Leviathan-1, located in approximately 5,400 feet of water, is about 80 miles offshore of Haifa and 29 miles southwest of the Tamar discovery. The results from the well confirm the pre-drill estimated resource range, with a gross mean for Leviathan of 16 trillion cubic feet. The Leviathan field is estimated to cover approximately 125 square miles and, as a result of its size, will require two or more appraisal wells to further define total gas resources.
Charles D. Davidson, Noble's chairman and CEO, said, "Leviathan is the latest major discovery for Noble Energy and is easily the largest exploration discovery in our history.
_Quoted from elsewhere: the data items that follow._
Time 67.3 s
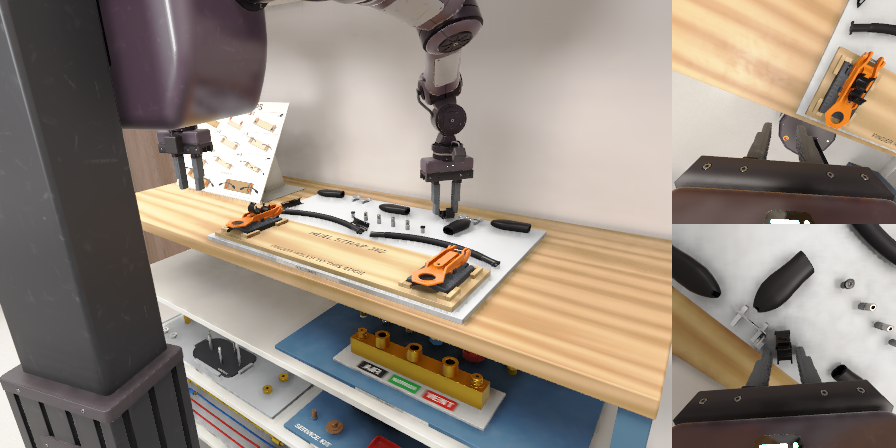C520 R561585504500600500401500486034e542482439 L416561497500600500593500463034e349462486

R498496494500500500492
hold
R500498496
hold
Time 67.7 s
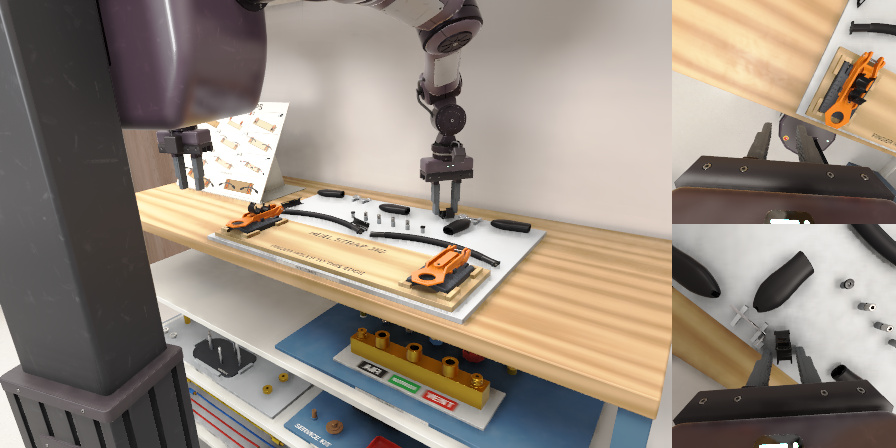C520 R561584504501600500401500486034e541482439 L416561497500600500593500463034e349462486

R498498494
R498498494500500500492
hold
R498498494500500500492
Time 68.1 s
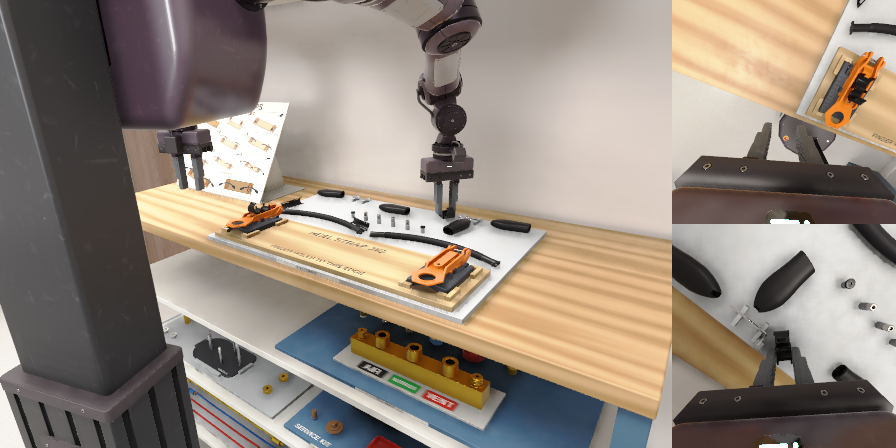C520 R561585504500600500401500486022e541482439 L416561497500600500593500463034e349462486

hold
In the past two years, we and our partners have made three significant natural gas discoveries in the Levantine basin. Total gross mean resources discovered are estimated to be approximately 25 trillion cubic feet, with nearly 8.5 trillion cubic feet net to Noble Energy's interest."
Drilling at Leviathan-1 will continue to a planned total depth of 23,600 feet to evaluate two additional intervals. Current well depth is 16,960 feet. The company's second contracted rig will arrive in early 2011 to spud an appraisal well located 8 miles northeast of the discovery well. Noble operates Leviathan with a 39.66% working interest. Delek Drilling and Avner Oil Exploration both hold a 22.67% interest, and Ratio Oil Exploration holds the remaining 15%.